Antenna size does matter, but not the way people think. It is generally believed that a larger antenna or one with more metal is better and it would seem to be logical. More capture area means more signal, right? Not necessarily, antenna size is related to wavelenth. You might be wondering “what the heck is that?” or “how can a radio wave have a length”. A radio wave is an Alternating Current, that is it changes polarity from + to – and back again. It also is traveling at the speed of light, so like the ripples on a pond, it is not the same along it’s entire length.
The wave length is related to the frequency. Higher the frequency, the more waves are in a given space, and so they are closer together or shorter.
The antenna is most affected by frequencies that are related to their wavelength. A basic antenna is built with 1/4 wave elements, so in the basic dipole antennas below the two elements make a 1/2 wavelength antenna. An antenna that is too short won’t be as efficient, but conversely and antenna that is too long won’t be efficient either.

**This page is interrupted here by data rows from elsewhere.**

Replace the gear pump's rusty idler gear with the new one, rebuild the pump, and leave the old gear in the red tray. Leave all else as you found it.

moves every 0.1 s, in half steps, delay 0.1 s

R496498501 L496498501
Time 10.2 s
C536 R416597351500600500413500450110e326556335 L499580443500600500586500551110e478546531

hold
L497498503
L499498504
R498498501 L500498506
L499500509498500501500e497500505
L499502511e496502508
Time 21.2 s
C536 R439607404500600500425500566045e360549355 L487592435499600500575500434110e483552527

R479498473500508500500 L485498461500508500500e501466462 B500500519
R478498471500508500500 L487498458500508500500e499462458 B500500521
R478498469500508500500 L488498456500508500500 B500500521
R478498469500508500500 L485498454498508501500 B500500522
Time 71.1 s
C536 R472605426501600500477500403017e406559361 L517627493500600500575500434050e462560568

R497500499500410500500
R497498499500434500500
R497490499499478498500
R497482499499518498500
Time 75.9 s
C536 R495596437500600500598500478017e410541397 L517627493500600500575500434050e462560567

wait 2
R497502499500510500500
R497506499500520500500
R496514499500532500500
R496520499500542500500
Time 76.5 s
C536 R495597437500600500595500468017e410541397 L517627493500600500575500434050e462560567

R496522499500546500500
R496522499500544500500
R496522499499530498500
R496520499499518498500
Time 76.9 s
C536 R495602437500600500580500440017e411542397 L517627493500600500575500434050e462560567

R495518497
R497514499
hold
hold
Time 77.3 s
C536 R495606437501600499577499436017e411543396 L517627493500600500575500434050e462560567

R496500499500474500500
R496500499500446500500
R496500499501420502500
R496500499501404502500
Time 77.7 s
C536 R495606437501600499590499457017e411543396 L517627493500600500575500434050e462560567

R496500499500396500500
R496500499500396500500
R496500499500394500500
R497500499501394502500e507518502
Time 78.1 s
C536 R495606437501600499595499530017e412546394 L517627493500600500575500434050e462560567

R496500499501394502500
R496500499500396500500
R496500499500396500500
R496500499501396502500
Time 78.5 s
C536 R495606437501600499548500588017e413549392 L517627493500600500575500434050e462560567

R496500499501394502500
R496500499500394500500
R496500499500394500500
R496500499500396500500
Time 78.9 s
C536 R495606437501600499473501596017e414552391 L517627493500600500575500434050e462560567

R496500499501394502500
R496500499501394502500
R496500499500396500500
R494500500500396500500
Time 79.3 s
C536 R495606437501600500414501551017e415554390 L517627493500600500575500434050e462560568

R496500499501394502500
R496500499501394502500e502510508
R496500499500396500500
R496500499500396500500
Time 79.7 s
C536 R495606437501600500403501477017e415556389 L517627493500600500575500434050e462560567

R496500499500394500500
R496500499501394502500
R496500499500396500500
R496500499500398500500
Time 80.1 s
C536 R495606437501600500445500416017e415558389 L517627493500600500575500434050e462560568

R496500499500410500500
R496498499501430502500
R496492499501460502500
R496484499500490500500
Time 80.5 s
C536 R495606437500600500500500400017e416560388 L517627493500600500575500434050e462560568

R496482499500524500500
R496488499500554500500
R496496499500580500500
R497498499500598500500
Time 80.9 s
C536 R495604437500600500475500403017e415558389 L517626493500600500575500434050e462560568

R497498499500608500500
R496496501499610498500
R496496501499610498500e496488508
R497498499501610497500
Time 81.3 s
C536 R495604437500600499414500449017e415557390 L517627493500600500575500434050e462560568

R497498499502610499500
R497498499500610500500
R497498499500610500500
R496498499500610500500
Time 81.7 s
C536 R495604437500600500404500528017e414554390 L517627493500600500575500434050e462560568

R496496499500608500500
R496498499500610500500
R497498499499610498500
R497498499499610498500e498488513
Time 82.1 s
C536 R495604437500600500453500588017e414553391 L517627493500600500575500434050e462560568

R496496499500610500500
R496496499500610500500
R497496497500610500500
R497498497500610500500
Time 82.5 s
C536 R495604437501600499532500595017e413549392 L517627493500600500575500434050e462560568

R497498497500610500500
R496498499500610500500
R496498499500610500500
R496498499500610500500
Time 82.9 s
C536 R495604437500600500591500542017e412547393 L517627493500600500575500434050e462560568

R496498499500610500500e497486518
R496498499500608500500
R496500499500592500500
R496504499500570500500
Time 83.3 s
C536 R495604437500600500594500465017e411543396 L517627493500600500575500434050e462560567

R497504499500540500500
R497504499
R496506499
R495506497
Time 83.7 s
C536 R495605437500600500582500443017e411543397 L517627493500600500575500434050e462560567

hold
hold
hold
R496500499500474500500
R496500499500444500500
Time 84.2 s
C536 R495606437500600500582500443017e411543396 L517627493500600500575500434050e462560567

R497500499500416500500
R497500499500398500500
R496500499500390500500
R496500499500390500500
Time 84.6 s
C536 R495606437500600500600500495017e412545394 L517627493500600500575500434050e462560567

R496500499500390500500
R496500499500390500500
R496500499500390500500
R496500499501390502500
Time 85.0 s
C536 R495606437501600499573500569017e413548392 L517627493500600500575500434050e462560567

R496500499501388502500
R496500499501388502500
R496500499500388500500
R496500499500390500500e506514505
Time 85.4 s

In the beginning of radio, frequencies were much lower than they are today. It was more difficult to build higher frequency radios, and the higher bands were often unexplored territory, so nobody was sure what was going to happen as the frequency increased. In the US, the AM broadcast band is a legacy of the time with a frequency of .54 to 1.6 MHz. A 1/4 wave antenna at these frequencies will be 433 to 146 feet long. The the broadcast stations would set up very long antennas to broadcast to operate as efficiently as they could, for most home listeners antennas of this length were not practical since the entire tower that you see at the radio station is the antenna. “Shortwave” bands used for broadcast in other parts of the world were also long (101 to 24 feet for a 1/4 wavelength) by today’s standards. So antennas were shortened by various means, and lost efficiency in the process. These short antennas worked, but not as well as a full size antenna. So with those radios, it was often true that if you could find a way to string more wire, you could improve your reception since you were getting closer to the length that the antenna should have been. Even with CB, the 1/4 wavelength is about 8.5 feet. Most cars don’t have an antenna that size, and the owners don’t want one because it catches on things overhead. However antennas that are closer to the correct length are observed to perform better than those that are too short.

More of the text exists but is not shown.